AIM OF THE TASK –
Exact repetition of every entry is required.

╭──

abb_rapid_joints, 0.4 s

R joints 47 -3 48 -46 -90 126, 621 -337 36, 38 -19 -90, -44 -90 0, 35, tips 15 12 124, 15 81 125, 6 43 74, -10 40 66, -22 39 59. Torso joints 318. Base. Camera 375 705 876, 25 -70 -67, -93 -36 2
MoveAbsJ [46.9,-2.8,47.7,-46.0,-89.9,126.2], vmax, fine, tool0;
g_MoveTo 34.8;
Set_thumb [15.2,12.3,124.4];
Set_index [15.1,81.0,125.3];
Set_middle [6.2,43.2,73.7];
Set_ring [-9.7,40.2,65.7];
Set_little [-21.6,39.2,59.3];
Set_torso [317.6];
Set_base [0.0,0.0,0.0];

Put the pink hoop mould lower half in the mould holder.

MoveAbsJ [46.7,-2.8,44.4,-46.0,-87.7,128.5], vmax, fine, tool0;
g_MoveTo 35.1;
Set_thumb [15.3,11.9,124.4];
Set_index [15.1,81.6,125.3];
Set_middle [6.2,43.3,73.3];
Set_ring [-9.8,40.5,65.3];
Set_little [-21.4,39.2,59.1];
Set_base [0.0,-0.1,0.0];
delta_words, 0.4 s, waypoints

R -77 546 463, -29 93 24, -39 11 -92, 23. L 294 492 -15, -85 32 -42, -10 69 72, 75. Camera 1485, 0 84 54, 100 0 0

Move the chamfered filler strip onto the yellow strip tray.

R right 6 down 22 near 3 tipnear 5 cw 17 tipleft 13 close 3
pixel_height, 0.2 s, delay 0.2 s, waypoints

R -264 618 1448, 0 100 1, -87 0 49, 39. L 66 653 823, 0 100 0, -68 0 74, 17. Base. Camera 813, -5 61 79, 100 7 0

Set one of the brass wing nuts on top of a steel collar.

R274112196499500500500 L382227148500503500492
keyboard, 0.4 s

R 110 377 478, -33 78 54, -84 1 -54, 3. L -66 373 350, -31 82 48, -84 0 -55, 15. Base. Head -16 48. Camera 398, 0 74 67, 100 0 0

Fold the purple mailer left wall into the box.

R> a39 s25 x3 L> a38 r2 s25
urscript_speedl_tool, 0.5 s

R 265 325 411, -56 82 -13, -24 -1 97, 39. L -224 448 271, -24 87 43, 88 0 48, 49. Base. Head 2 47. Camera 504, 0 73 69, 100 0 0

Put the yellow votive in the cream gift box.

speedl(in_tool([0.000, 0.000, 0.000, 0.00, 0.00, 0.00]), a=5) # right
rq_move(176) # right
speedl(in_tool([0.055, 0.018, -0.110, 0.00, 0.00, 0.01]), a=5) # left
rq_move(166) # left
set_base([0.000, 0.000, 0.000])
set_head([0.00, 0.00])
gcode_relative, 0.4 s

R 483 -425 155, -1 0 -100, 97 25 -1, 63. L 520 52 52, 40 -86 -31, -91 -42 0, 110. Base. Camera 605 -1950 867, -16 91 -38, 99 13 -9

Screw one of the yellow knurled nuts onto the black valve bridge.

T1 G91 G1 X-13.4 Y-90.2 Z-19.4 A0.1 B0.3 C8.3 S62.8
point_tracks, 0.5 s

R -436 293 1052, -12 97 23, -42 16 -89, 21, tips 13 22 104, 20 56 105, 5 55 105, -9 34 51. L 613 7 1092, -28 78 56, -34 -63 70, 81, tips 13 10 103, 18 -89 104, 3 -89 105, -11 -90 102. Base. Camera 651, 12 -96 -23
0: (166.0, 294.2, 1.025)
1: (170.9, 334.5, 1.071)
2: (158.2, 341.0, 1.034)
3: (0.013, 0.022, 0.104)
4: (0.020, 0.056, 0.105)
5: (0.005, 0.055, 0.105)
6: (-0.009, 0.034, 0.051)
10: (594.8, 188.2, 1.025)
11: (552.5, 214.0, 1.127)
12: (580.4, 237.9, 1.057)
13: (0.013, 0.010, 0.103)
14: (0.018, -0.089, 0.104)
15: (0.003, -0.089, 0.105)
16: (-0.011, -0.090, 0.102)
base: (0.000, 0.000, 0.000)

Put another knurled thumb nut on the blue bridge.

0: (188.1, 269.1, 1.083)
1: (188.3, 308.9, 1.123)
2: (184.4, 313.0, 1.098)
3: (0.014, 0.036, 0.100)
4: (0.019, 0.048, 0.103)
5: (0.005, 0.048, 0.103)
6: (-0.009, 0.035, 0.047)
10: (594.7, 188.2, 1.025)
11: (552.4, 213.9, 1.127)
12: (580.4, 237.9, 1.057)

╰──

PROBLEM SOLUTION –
abb_rapid_joints, 0.4 s

R joints 47 -3 48 -46 -90 126, 621 -337 36, 38 -19 -90, -44 -90 0, 35, tips 15 12 124, 15 81 125, 6 43 74, -10 40 66, -22 39 59. Torso joints 318. Base. Camera 375 705 876, 25 -70 -67, -93 -36 2
MoveAbsJ [46.9,-2.8,47.7,-46.0,-89.9,126.2], vmax, fine, tool0;
g_MoveTo 34.8;
Set_thumb [15.2,12.3,124.4];
Set_index [15.1,81.0,125.3];
Set_middle [6.2,43.2,73.7];
Set_ring [-9.7,40.2,65.7];
Set_little [-21.6,39.2,59.3];
Set_torso [317.6];
Set_base [0.0,0.0,0.0];

Put the pink hoop mould lower half in the mould holder.

MoveAbsJ [46.7,-2.8,44.4,-46.0,-87.7,128.5], vmax, fine, tool0;
g_MoveTo 35.1;
Set_thumb [15.3,11.9,124.4];
Set_index [15.1,81.6,125.3];
Set_middle [6.2,43.3,73.3];
Set_ring [-9.8,40.5,65.3];
Set_little [-21.4,39.2,59.1];
Set_base [0.0,-0.1,0.0];
delta_words, 0.4 s, waypoints

R -77 546 463, -29 93 24, -39 11 -92, 23. L 294 492 -15, -85 32 -42, -10 69 72, 75. Camera 1485, 0 84 54, 100 0 0

Move the chamfered filler strip onto the yellow strip tray.

R right 6 down 22 near 3 tipnear 5 cw 17 tipleft 13 close 3
pixel_height, 0.2 s, delay 0.2 s, waypoints

R -264 618 1448, 0 100 1, -87 0 49, 39. L 66 653 823, 0 100 0, -68 0 74, 17. Base. Camera 813, -5 61 79, 100 7 0

Set one of the brass wing nuts on top of a steel collar.

R274112196499500500500 L382227148500503500492
keyboard, 0.4 s

R 110 377 478, -33 78 54, -84 1 -54, 3. L -66 373 350, -31 82 48, -84 0 -55, 15. Base. Head -16 48. Camera 398, 0 74 67, 100 0 0

Fold the purple mailer left wall into the box.

R> a39 s25 x3 L> a38 r2 s25
urscript_speedl_tool, 0.5 s

R 265 325 411, -56 82 -13, -24 -1 97, 39. L -224 448 271, -24 87 43, 88 0 48, 49. Base. Head 2 47. Camera 504, 0 73 69, 100 0 0

Put the yellow votive in the cream gift box.

speedl(in_tool([0.000, 0.000, 0.000, 0.00, 0.00, 0.00]), a=5) # right
rq_move(176) # right
speedl(in_tool([0.055, 0.018, -0.110, 0.00, 0.00, 0.01]), a=5) # left
rq_move(166) # left
set_base([0.000, 0.000, 0.000])
set_head([0.00, 0.00])
gcode_relative, 0.4 s

R 483 -425 155, -1 0 -100, 97 25 -1, 63. L 520 52 52, 40 -86 -31, -91 -42 0, 110. Base. Camera 605 -1950 867, -16 91 -38, 99 13 -9

Screw one of the yellow knurled nuts onto the black valve bridge.

T1 G91 G1 X-13.4 Y-90.2 Z-19.4 A0.1 B0.3 C8.3 S62.8
point_tracks, 0.5 s

R -436 293 1052, -12 97 23, -42 16 -89, 21, tips 13 22 104, 20 56 105, 5 55 105, -9 34 51. L 613 7 1092, -28 78 56, -34 -63 70, 81, tips 13 10 103, 18 -89 104, 3 -89 105, -11 -90 102. Base. Camera 651, 12 -96 -23
0: (166.0, 294.2, 1.025)
1: (170.9, 334.5, 1.071)
2: (158.2, 341.0, 1.034)
3: (0.013, 0.022, 0.104)
4: (0.020, 0.056, 0.105)
5: (0.005, 0.055, 0.105)
6: (-0.009, 0.034, 0.051)
10: (594.8, 188.2, 1.025)
11: (552.5, 214.0, 1.127)
12: (580.4, 237.9, 1.057)
13: (0.013, 0.010, 0.103)
14: (0.018, -0.089, 0.104)
15: (0.003, -0.089, 0.105)
16: (-0.011, -0.090, 0.102)
base: (0.000, 0.000, 0.000)

Put another knurled thumb nut on the blue bridge.

0: (188.1, 269.1, 1.083)
1: (188.3, 308.9, 1.123)
2: (184.4, 313.0, 1.098)
3: (0.014, 0.036, 0.100)
4: (0.019, 0.048, 0.103)
5: (0.005, 0.048, 0.103)
6: (-0.009, 0.035, 0.047)
10: (594.7, 188.2, 1.025)
11: (552.4, 213.9, 1.127)
12: (580.4, 237.9, 1.057)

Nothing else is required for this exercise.